Monday, April 9, 2012

Mubarak's intelligence chief joins race for Egypt presidency

Supporters-of--Omar-Sulei-008 The intelligence chief of Egypt's deposed leader Hosni Mubarak formally joined the race for the presidency on Sunday , a last-minute entrance that raises the heat in a contest pitting former regime figures against newly-assertive Islamists.

Omar Suleiman announced on Friday that he planned to run, saying overwhelming public pressure had stirred his sense of soldierly duty. He had needed to collect the signatures of 30,000 eligible voters by Sunday's deadline in order to take part.

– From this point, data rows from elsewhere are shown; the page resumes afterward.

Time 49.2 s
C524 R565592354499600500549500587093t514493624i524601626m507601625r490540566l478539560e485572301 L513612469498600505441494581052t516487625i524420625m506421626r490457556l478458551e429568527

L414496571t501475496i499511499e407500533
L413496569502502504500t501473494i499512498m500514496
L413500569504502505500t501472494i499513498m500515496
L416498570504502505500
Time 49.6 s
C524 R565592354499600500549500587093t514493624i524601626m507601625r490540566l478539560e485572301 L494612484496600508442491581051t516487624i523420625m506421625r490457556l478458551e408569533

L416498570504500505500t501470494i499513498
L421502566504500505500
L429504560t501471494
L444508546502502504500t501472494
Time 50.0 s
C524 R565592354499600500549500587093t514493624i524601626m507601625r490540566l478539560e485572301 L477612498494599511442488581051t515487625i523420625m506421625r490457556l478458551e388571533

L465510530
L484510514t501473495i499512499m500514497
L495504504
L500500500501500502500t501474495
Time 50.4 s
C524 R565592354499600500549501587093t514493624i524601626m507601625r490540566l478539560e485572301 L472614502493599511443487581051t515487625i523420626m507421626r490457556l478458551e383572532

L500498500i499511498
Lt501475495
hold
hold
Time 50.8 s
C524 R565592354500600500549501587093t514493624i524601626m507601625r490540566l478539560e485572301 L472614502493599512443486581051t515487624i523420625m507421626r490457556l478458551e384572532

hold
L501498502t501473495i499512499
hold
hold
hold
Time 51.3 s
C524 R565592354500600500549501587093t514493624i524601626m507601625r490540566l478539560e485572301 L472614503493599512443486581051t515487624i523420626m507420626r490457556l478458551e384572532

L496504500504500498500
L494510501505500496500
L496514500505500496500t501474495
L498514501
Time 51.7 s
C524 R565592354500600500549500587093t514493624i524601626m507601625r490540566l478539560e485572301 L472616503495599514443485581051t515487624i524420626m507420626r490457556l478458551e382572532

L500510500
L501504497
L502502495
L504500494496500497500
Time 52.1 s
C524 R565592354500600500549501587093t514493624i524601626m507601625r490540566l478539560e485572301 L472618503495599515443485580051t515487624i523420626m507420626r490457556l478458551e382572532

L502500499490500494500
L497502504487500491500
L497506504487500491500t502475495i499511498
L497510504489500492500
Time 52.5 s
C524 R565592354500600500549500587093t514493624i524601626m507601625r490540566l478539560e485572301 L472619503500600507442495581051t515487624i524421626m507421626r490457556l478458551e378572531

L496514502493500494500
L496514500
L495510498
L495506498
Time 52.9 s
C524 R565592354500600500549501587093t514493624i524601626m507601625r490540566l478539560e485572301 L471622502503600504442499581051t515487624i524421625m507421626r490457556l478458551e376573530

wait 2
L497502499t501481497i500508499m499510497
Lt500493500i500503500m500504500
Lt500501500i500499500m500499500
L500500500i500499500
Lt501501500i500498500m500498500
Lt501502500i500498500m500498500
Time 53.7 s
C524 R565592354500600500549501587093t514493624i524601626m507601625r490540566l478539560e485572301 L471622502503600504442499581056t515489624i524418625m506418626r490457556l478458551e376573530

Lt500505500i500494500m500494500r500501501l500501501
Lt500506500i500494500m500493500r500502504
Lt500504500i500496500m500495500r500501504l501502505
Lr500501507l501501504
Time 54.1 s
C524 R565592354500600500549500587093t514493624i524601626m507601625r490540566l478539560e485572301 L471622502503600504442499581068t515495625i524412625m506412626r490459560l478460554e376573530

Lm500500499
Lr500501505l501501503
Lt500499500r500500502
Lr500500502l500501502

Ecstatic supporters cheered behind lines of military police as Suleiman arrived at the office of the state election committee in Cairo. He then handed in his candidacy documents, state news agency MENA reported, citing a committee official.

Committee general secretary Hatem Bagato "acknowledged that the papers included certified backing from citizens above the minimum required, which is at least 30,000," the agency said.

Suleiman, whom Mubarak made vice president in the dying days of his three-decade rule, symbolises that era's tough security regime, making him a figure of hate to the young liberals who spearheaded Mubarak's overthrow last year but a possible draw for some Egyptians hoping for an end to political instability.

Supporters of the urbane, secretive 74-year-old jostled with the security forces protecting the building, causing some injuries and the main entrance was briefly closed.

Late additions to the candidate line-up and efforts to exclude some frontrunners from the job have shaken up Egypt's first free presidential vote due to be held in May and June.

Suleiman's arrival on the scene comes shortly after the Muslim Brotherhood, the Islamist movement long suppressed by his former boss, scrapped a pledge not to field a candidate and nominated its deputy leader Khairat al-Shater for head of state.

The move has fuelled concern among liberals and many in Egypt's large Coptic Christian minority that the Brotherhood wants to monopolise the main institutions of state to push through a conservative Islamic agenda.

Another candidate, ultraconservative Hazem Salah Abu Ismail, is fighting attempts to bar him from the vote because of documents suggesting his mother held foreign nationality.

More than 21 candidates had submitted their registration papers by Sunday including Abu Ismail, former foreign minister and Arab League chief Amr Moussa and Mohamed Morsi, named this weekend as the alternative Brotherhood candidate in case Shater is forced to withdraw, the vote commission website said.

The victor must steer the Arab world's most populous country out of more than a year of precarious military rule even as the economy languishes and citizens grow impatient for dividends from an uprising driven by outrage at poverty and corruption.

The Brotherhood and other Islamists dominate parliament and a body drafting a new constitution that could curtail the broad powers enjoyed by decades of Egyptian presidents.